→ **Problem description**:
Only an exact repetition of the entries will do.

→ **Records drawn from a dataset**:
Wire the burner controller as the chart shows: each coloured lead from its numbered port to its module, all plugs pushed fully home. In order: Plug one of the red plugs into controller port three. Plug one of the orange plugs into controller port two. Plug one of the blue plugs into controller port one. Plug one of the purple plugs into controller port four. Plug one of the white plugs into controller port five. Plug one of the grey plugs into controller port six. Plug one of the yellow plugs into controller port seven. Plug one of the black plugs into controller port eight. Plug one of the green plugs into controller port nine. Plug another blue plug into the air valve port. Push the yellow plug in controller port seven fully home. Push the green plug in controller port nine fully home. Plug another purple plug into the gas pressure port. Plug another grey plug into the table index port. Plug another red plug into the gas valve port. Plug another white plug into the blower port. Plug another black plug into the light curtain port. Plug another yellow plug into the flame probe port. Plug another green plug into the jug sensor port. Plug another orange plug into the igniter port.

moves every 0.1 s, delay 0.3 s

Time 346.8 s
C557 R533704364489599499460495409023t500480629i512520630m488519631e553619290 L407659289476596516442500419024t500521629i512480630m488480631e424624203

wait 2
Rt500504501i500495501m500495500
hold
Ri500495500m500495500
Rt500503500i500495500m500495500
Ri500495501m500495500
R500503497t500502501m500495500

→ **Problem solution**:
Wire the burner controller as the chart shows: each coloured lead from its numbered port to its module, all plugs pushed fully home. In order: Plug one of the red plugs into controller port three. Plug one of the orange plugs into controller port two. Plug one of the blue plugs into controller port one. Plug one of the purple plugs into controller port four. Plug one of the white plugs into controller port five. Plug one of the grey plugs into controller port six. Plug one of the yellow plugs into controller port seven. Plug one of the black plugs into controller port eight. Plug one of the green plugs into controller port nine. Plug another blue plug into the air valve port. Push the yellow plug in controller port seven fully home. Push the green plug in controller port nine fully home. Plug another purple plug into the gas pressure port. Plug another grey plug into the table index port. Plug another red plug into the gas valve port. Plug another white plug into the blower port. Plug another black plug into the light curtain port. Plug another yellow plug into the flame probe port. Plug another green plug into the jug sensor port. Plug another orange plug into the igniter port.

moves every 0.1 s, delay 0.3 s

Time 346.8 s
C557 R533704364489599499460495409023t500480629i512520630m488519631e553619290 L407659289476596516442500419024t500521629i512480630m488480631e424624203

wait 2
Rt500504501i500495501m500495500
hold
Ri500495500m500495500
Rt500503500i500495500m500495500
Ri500495501m500495500
R500503497t500502501m500495500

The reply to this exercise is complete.